Beerenwinkel Niko, Günthard Huldrych F, Roth Volker, Metzner Karin J
Department of Biosystems Science and Engineering, ETH Zurich Basel, Switzerland.
Front Microbiol. 2012 Sep 11;3:329. doi: 10.3389/fmicb.2012.00329. eCollection 2012.
Many viruses, including the clinically relevant RNA viruses HIV (human immunodeficiency virus) and HCV (hepatitis C virus), exist in large populations and display high genetic heterogeneity within and between infected hosts. Assessing intra-patient viral genetic diversity is essential for understanding the evolutionary dynamics of viruses, for designing effective vaccines, and for the success of antiviral therapy. Next-generation sequencing (NGS) technologies allow the rapid and cost-effective acquisition of thousands to millions of short DNA sequences from a single sample. However, this approach entails several challenges in experimental design and computational data analysis. Here, we review the entire process of inferring viral diversity from sample collection to computing measures of genetic diversity. We discuss sample preparation, including reverse transcription and amplification, and the effect of experimental conditions on diversity estimates due to in vitro base substitutions, insertions, deletions, and recombination.
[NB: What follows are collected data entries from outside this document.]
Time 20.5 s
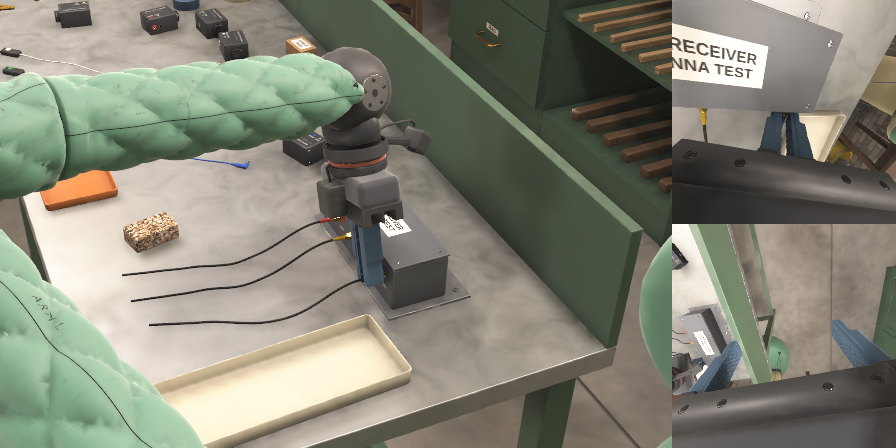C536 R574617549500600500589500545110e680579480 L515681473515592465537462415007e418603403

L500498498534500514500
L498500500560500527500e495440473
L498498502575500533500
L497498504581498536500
The use of different NGS platforms and their sequencing error profiles are compared in the context of various applications of diversity estimation, ranging from the detection of single nucleotide variants (SNVs) to the reconstruction of whole-genome haplotypes. We describe the statistical and computational challenges arising from these technical artifacts, and we review existing approaches, including available software, for their solution. Finally, we discuss open problems, and highlight successful biomedical applications and potential future clinical use of NGS to estimate viral diversity.
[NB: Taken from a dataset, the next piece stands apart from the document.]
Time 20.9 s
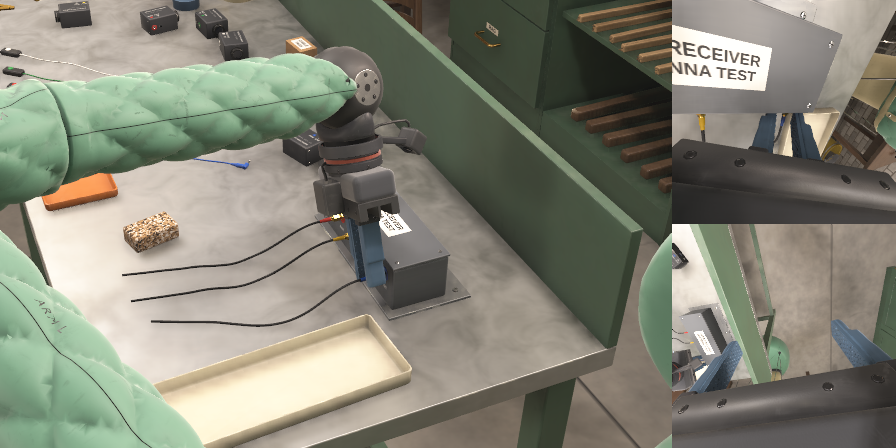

许多病毒,包括具有临床相关性的RNA病毒HIV(人类免疫缺陷病毒)和HCV(丙型肝炎病毒),以大量群体形式存在,并且在受感染宿主内部和之间表现出高度的遗传异质性。评估患者体内病毒的遗传多样性对于理解病毒的进化动态、设计有效的疫苗以及抗病毒治疗的成功至关重要。新一代测序(NGS)技术能够从单个样本中快速且经济高效地获取数千到数百万条短DNA序列。然而,这种方法在实验设计和计算数据分析方面带来了若干挑战。在这里,我们回顾了从样本采集到计算遗传多样性指标这一推断病毒多样性的整个过程。我们讨论了样本制备,包括逆转录和扩增,以及由于体外碱基替换、插入、缺失和重组导致的实验条件对多样性估计的影响。在从单核苷酸变异(SNV)检测到全基因组单倍型重建等各种多样性估计应用的背景下,比较了不同NGS平台的使用及其测序错误概况。我们描述了由这些技术假象引发的统计和计算挑战,并回顾了现有的解决方法,包括可用软件。最后,我们讨论了尚未解决的问题,并强调了NGS在估计病毒多样性方面成功的生物医学应用以及潜在的未来临床用途。